The practical streaming ANS algorithm (Listing 5) improves efficiency by splitting the compressed data into a bulk (a vector of fixed-size words) and a small, fixed-capacity head (Figure 3). Arithmetic operations primarily occur on the head, which has a bounded size (e.g., 64 bits). When the head overflows or underflows certain thresholds dictated by invariants (head<22×precisionhead < 2^{2 \times \text{precision}} and head2precisionhead \geq 2^{\text{precision}} if bulk is not empty), precision bits are transferred between head and bulk. This allows for constant (amortized) time operations on the bulk using bit shifts and masks (leveraging n=2precisionn=2^{\text{precision}}) while keeping the head arithmetic fast. This streaming approach introduces a small, usually negligible, overhead compared to the theoretical optimum due to Benford's Law effects on bits transferred between head and bulk. The implementation (Listing 5) uses bitwise operations to avoid slow integer division during decoding.

The paper discusses variations on the basic streaming ANS. Generalized streaming allows for different word_size and head_capacity configurations to tune performance and memory usage (Section 4.1). Random-access decoding (seeking) is simpler in ANS than AC/RC because the encoder and decoder share the same state. Checkpoints of the bulk length and head value can be saved during encoding to allow seeking later during decoding (Listing 6).
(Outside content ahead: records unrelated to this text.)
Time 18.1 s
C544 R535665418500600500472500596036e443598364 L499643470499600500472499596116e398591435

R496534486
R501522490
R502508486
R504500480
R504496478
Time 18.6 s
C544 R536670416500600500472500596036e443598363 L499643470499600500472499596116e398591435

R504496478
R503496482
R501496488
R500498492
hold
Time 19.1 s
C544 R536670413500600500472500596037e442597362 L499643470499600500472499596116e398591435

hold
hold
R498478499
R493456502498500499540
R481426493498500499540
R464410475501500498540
A more advanced variation, the ChainCoder (Listing 8 sketch), is proposed to address a non-local effect in standard ANS where changing the model for one symbol can affect the decoding of subsequent symbols. By using separate stacks for the data decoded from the latent variable (ziz_i) and the data encoded back (ziz'_i), this ripple effect is prevented, which could be beneficial for optimizing probabilistic models end-to-end through the coder.
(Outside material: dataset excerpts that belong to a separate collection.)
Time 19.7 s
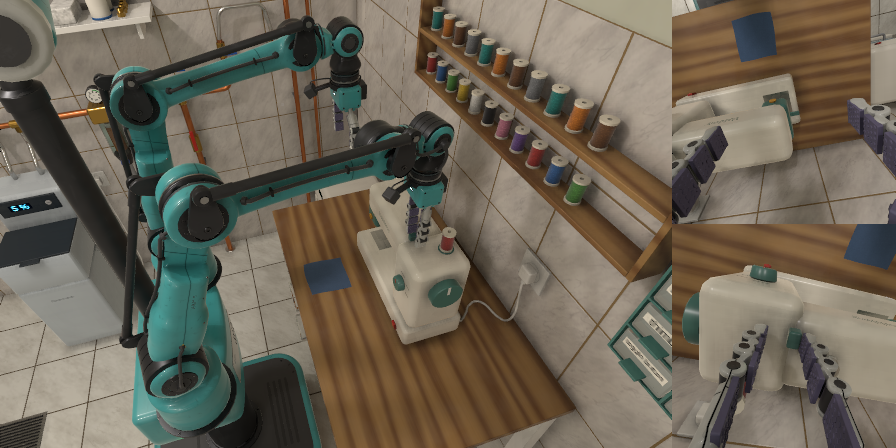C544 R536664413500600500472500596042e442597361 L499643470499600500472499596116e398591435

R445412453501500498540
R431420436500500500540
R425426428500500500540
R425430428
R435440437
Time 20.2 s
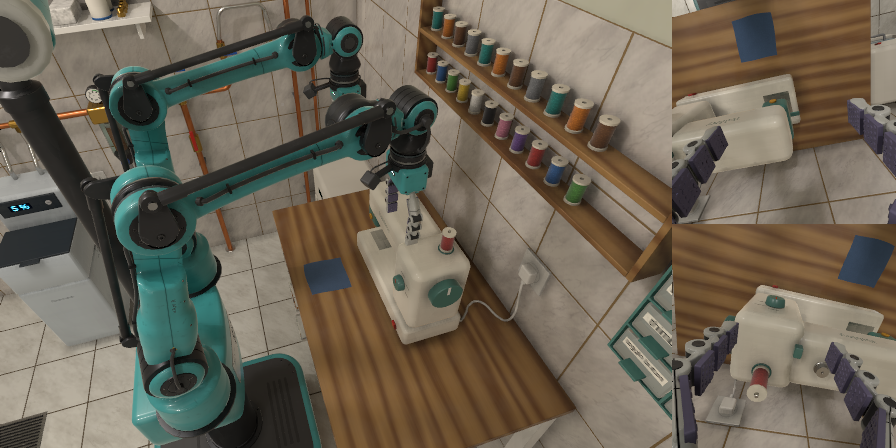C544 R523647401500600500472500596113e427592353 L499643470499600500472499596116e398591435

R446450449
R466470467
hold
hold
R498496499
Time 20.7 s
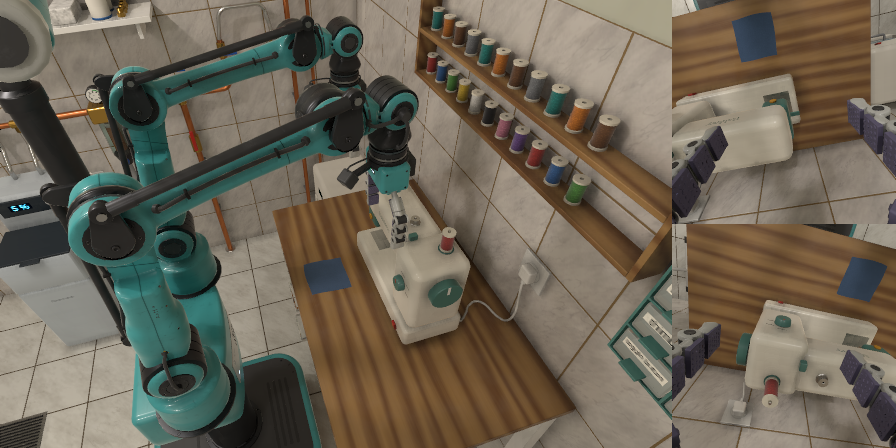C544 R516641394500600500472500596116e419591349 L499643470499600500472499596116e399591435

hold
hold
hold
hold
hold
Finally, the paper presents constriction, an open-source library (Section 5.1) providing efficient implementations of ANS, RC, and AC, with bindings for both Rust (for performance) and Python (for research). The library aims to bridge the gap between machine learning and systems communities in compression research. Empirical benchmarks (Section 5.2, Table 1, Figures 4 & 5) on real-world data show that both ANS and RC in constriction achieve negligible bitrate overhead (e.g., <0.1%<0.1\% for the default configuration) while being considerably faster than a standard Arithmetic Coding implementation. ANS typically offers faster decoding, while RC is slightly faster at encoding. The choice between ANS and RC in practice depends on the model architecture (stack for latent variables/bits-back vs. queue for autoregressive models). Constriction provides default configurations optimized for performance across various entropy regimes and options for tuning using lookup tables for specific needs.